ウクライナ東部でウクライナ治安当局と新ロシア派の武装勢力の衝突で死傷者が出ているという。事態は緊迫化しているが、米国の株式市場ではあまり材料視されていないようだ。紛争が始まったころは嫌気されて下げる日もあったが、いずれ事態は収束に向かうことを織り込んでいたのだろう。米国の経済指標は?FRBの早期利上げはあるのか?といったところが主な関心事になっているようだ。
実際、ウクライナ情勢は収束するだろう。クリミアを併合してウクライナ東部まで影響下に入れようとしたロシアも天然ガスをたくさん買ってくれるEUとの関係悪化は避けたいだろうし、米国やEUもロシアとの軍事衝突は避けたいだろう。米国、ロシア、ウクライナ、EUの4者会談を契機に事態は沈静化してくものと期待している。

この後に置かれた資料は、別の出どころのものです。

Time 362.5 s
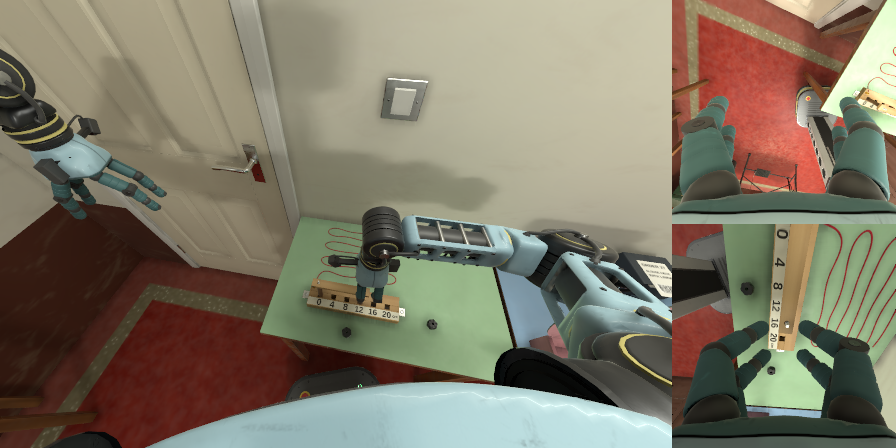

これで株式市場の不安要因は消えた、と言いたいところだが、中国の社債デフォルト(債務不履行)問題が残っている。米国の投資銀行のレポートによると、今年の3~4月に中国の社債の償還日が集中したようだが、これから9~11月にかけても償還日が集中するようだ。社債のデフォルト(債務不履行)とは簡単に言えば借金の返済ができないことであり、デフォルトが相次ぐと企業倒産、景気低迷、社会不安にまでつながる大問題になる。
米国の株式市場はウクライナ情勢よりも中国関連の経済指標により敏感に反応するようになっている。9~11月のデフォルト懸念で夏場の株式市場は日米ともに冴えないかもしれない。かといってそんなに悲観しなくてもよいと思われる。中国発のデフォルトショックを経て株価が下がったところが株を仕込むチャンスといえるからだ。相場が危なくなったら現金に換えておき、相場の底で買えるようにしておく。ショックをチャンスにできるように備えておくのがよいだろう。
(eワラント証券 投資情報室長 小野田 慎)
※筆者は「Gadgetwear」のコラムニストです。本稿は筆者の個人的な見解であり、eワラント証券の見解ではありません。投資判断は自己責任で。